How to use sed with command line argument?

How to use sed with command line argument?

You can sed “s/$1/pitt/g” or sed ‘s/’$1’/pitt/g’. or, if the command line argument is not a simple word, sed ‘s/'”$1″‘/pitt/g’.

What are the differences between GNU sed and R?

This GNU sed extension allows the user to consider them as separate files: range addresses (such as ‘ /abc/,/def/ ’) are not allowed to span several files, line numbers are relative to the start of each file, $ refers to the last line of each file, and files invoked from the R commands are rewound at the start of each file.

Which is the default stream editor in GNU sed?

GNU sed has accepted -E as an undocumented option for years, and *BSD seds have accepted -E for years as well, but scripts that use -E might not port to other older systems. See Extended regular expressions . By default, sed will consider the files specified on the command line as a single continuous long stream.

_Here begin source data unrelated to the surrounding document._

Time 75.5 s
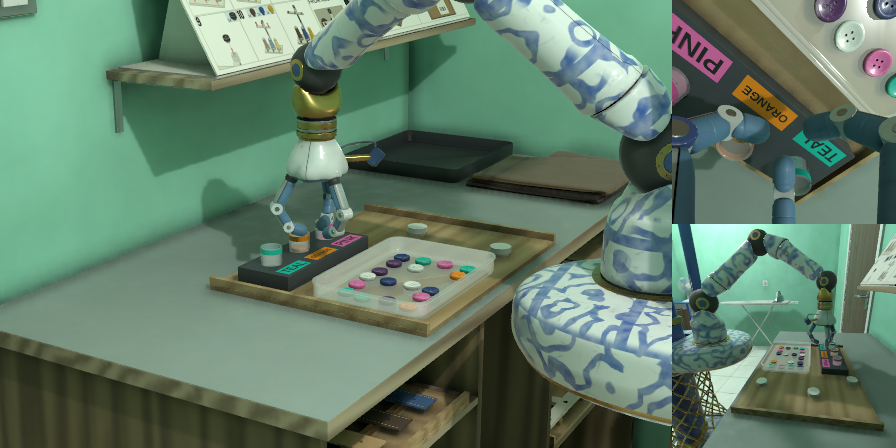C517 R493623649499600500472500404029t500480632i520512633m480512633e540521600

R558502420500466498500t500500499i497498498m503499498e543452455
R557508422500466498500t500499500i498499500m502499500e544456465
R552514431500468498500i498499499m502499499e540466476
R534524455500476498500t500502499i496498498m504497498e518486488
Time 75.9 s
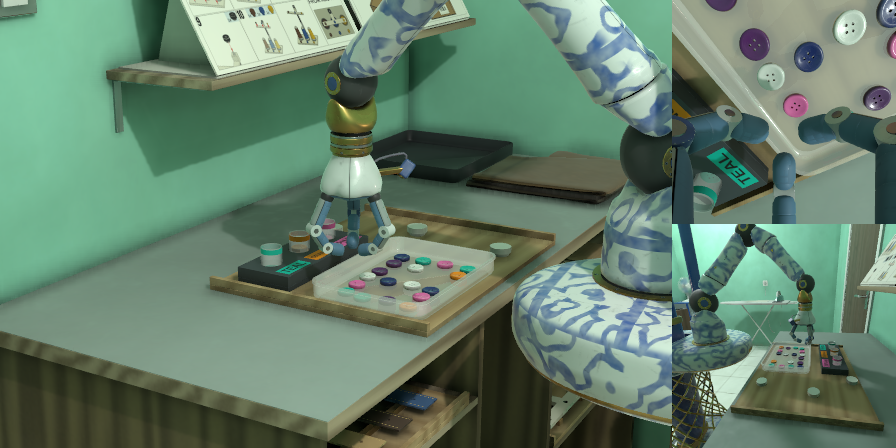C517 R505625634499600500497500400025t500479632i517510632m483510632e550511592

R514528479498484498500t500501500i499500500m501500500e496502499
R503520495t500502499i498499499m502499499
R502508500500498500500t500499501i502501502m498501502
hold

Which is the first non-option parameter in SED?

The script is actually the first non-option parameter, which sed specially considers a script and not an input file if and only if none of the other options specifies a script to be executed (that is, if neither of the -e and -f options is specified). Suppress automatic printing of pattern space.

How to use sed to replace text in dockerfile?

I’m trying to use sed to replace the text “localhost” in my nginx.conf with the IP address of my docker host (FYI. using docker machine locally, which is running docker on 192.168.99.100). My nginx.conf file looks like this (note: majority removed for simplicity)

How to change the delimiter in a SED?

You’ll have to quote that character instead, but usually the point of changing the delimiter is to pick one that doesn’t occur in either the text to replace or the replacement text. sed -e ‘s~ ~

How to use sed to replace two matches?

You can use groups to avoid repeating some parts in the replacement text, and accommodate variation on these parts. You can simply use addresses as in the number preceding “s” which indicates the line number. Also the number in the end tells sed to replace the second match instead of replacing the first match.

How to get only filename using SED-Unix and Linux stack exchange?

If you already know the extension of the file, you can invoke basename using the syntax basename NAME [SUFFIX] in order to remove it: Or another option would be cutting everything after the last dot using sed: The easiest solution is remove everything until last appearance of /: echo /root/video.mp4 | sed ‘s/.*\\///’

What are the syntax of the basename command?

Basename command The basename command has two kinds of syntax. First one involves a suffix: basename PATH [suffix] Second one allows you to add options: basename OPTION PATH You cannot combine the options with

When to use Eval instead of SED in Bash?

If you don’t trust your inputs, don’t use #2 UPDATE: The comments are right, there is no benefit to using eval (I used to use eval with sed this way all the time, and I’m not sure why….) building sed strings for later use, however, is powerful: so I’ll add a new 3) and leave 2 for folks to mock Thanks for contributing an answer to Stack Overflow!